Secrétariat général de l’ONU : Talla Sylla invite le Président Diomaye Faye à poser un acte de « dépassement » au profit de son prédécesseur

Le Sénégal traverse une période singulière, oscillant entre l’euphorie d’un sacre continental récent et la douleur vive causée par la disparition de l’étudiant Abdoulaye Ba. C’est dans ce contexte chargé d’émotion que Talla Sylla a choisi de prendre la parole. Dans une tribune transmise à notre rédaction via IGFM, l’homme politique interpelle directement le Président Bassirou Diomaye Faye sur un dossier diplomatique majeur qui dépasse les frontières nationales.

Alors que les regards se tournent vers les prochaines échéances internationales, une hypothèse prend de l’épaisseur dans les couloirs diplomatiques : celle d’une candidature de l’ancien chef de l’État, Macky Sall, au poste de Secrétaire général des Nations Unies.

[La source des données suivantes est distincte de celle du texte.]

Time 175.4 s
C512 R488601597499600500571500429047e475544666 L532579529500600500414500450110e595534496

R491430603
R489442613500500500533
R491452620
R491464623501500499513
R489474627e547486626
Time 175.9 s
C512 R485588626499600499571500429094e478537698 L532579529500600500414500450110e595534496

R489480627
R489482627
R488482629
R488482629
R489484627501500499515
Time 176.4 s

Face à cette éventualité, Talla Sylla appelle les nouvelles autorités à une hauteur de vue qui trancherait avec les antagonismes politiques habituels.

Un appel au soutien républicain

Pour l’auteur de la tribune, la question ne doit pas se régler à l’aune des querelles intestines, mais sous le prisme de l’intérêt national. Talla Sylla exhorte le Président Diomaye Faye à soutenir officiellement cette candidature potentielle. Selon lui, si Macky Sall accède à cette charge suprême, ce n’est pas la victoire d’un clan, mais celle du « Sénégal qui s’installe à la tête du monde ».

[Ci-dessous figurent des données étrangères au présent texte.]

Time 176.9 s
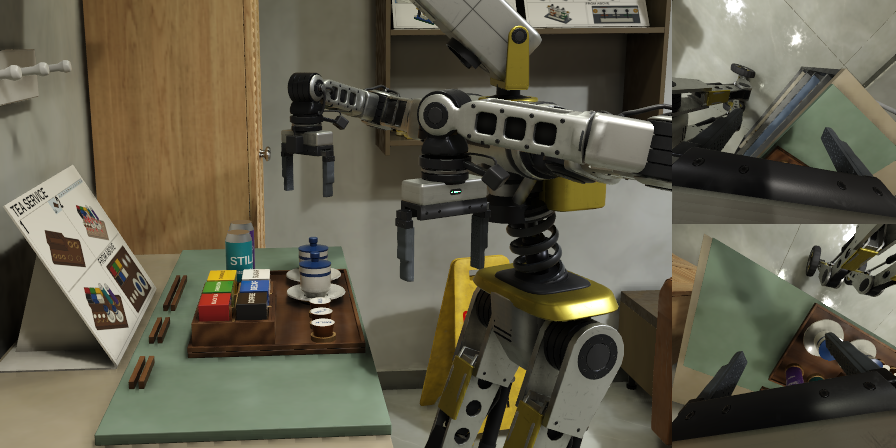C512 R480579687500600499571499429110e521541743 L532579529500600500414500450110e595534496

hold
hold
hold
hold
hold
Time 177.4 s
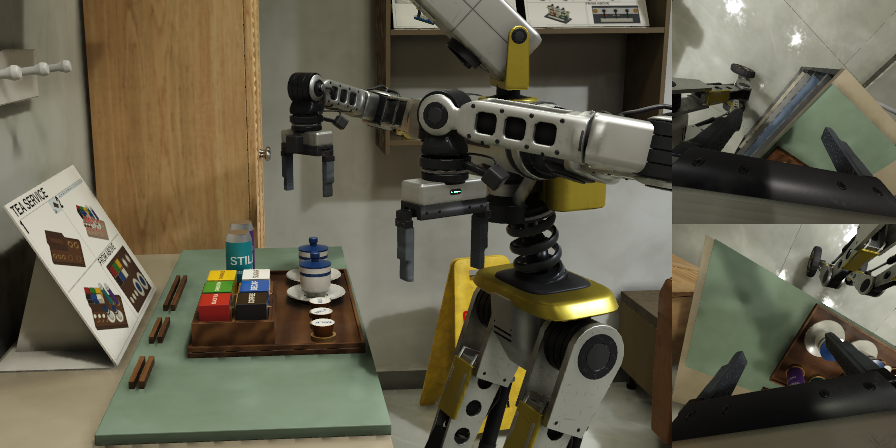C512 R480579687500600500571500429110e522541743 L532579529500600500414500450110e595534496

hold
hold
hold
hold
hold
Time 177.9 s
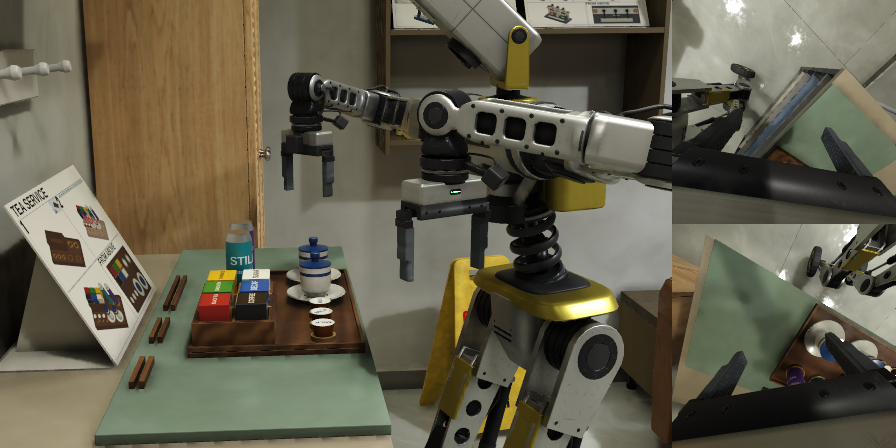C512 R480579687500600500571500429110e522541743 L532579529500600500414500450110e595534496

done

Il invite le chef de l’État à considérer ce soutien comme un « sacerdoce » et une opportunité de parachever l’œuvre de réconciliation entamée lors de la passation de pouvoir de 2024. « Le véritable pouvoir est magnanime », écrit-il, soulignant que bloquer cette ascension au nom de la politique intérieure serait incompris par la communauté internationale.

Une opportunité diplomatique pour le régime en place

Au-delà de la figure de l’ancien président, Talla Sylla met en avant les bénéfices politiques pour l’actuel exécutif. Il décrit l’image d’un Président en exercice portant la candidature de son prédécesseur comme une « leçon d’élégance démocratique administrée à l’univers ». Cette démarche s’inscrirait dans la continuité des efforts diplomatiques actuels, notamment visibles lors des récentes activités du gouvernement au niveau de l’Union africaine.

En conclusion de son plaidoyer, Talla Sylla demande au Président de la République de briser les « chaînes du ressentiment » pour permettre au drapeau sénégalais de flotter plus haut, rappelant que l’histoire retient davantage les actes de grandeur que les victoires partisanes.